China had passed the NSL and amended the Basic Law on May 28, 2020 and begun its implementation on June 30, 2020 to cover the Hong Kong Special Administrative Region (HKSAR). Under Article’s 20,22, 24 and 29, any person who is not a permanent resident of HKSAR could be tried for secession, subversion, terrorism and for colluding with foreign forces to endanger national security. The punishment under the NSL ranges from 3 years to maximum 10 years jail term, or life imprisonment.
The United Kingdom has recently unveiled its draft Online Harms Reduction Regulator Bill also known as the Online Safety Bill, that deals with providing security to British nationals from Online Harm that covers wide ranging subjects like terrorism, racial hatred and others that might even emanate from across its international borders.
The UK government feels that the proposed legislation will end the era of self-regulation. The bill seeks to impose statutory duties on the providers of regulated services to help keep their users safe online and appoint The Office of Communications (OFCOM) is the independent regulator to oversee the regulatory framework.
Some in the international community may be frowning at this overreach indulged into by some countries. But United States of America has been enacting laws and signing bilateral or multi-lateral treaties like The Trading with the Enemy Act (TWEA) of 1917, or the more recent The Export Controls Act, 2018, that have been more in the form of sanctions or curbs imposed on other countries.
It is often said in lighter-vein in the US, that it is “only the domestic courts that could effectively curb the enforcement of US laws abroad!” Since 1970’s the extra-territorial reach of the US laws has increased. The US has very gradually begun applying its laws extra-territorially into realms of environment, economic regulations, terrorism, atomic energy, exports and other issues.
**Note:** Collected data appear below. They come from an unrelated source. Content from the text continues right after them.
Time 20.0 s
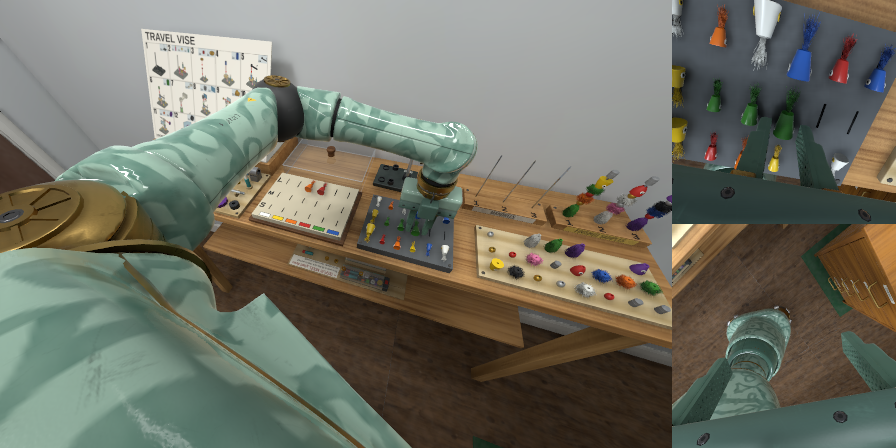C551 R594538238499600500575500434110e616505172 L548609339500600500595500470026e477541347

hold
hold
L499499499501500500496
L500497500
The extraterritorial reach of U.S. law derives from statutes enacted by Congress (prescriptive jurisdiction); regulations and rules administered by the administration (enforcement jurisdiction); as well as litigation in domestic courts (adjudicative jurisdiction). Some provisions of the US laws, bilateral treaties and multi-lateral treaties have often encroached upon sovereignty of other nations.
Some of the controversial US laws, bilateral and multi-lateral treaties include – the Joint Comprehensive Plan of Action (JCPOA), or better known as the Iran nuclear deal, Instrument in Support of Trade Exchanges (INSTEX), International Emergency Economic Powers Act, 1977 (IEEPA), Atomic Energy Act (AEA), 1954, The Arms Export Act, 1976, National Emergencies Act, 1976, the Export Controls Act of 2018, to name a few.
International jurisdiction was originally simple – a country’s jurisdiction ended at its borders. Over the time things got blurry as actions outside the country had its impact inside or impacted its nationals. Countries began to claim the right to regulate these “extra-territorial” actions. International law soon let countries regulate beyond their borders and thus “prescriptive jurisdiction” was born. Countries however, lack practical and legal powers to enter other countries to enforce their laws or collect on judgments.
The “enforcement jurisdiction” does not extend beyond national borders. Whereas, the “adjudicative jurisdiction” (powers to hear and settle legal disputes) and the jurisdiction to enforce laws are territorially limited. So far, the International Law has been governed by the United Nations Convention on the Law of the Seas (UNCLS) which was signed on December 10, 1982 at Montego Bay, Jamaica and entered into force on November 14, 1994.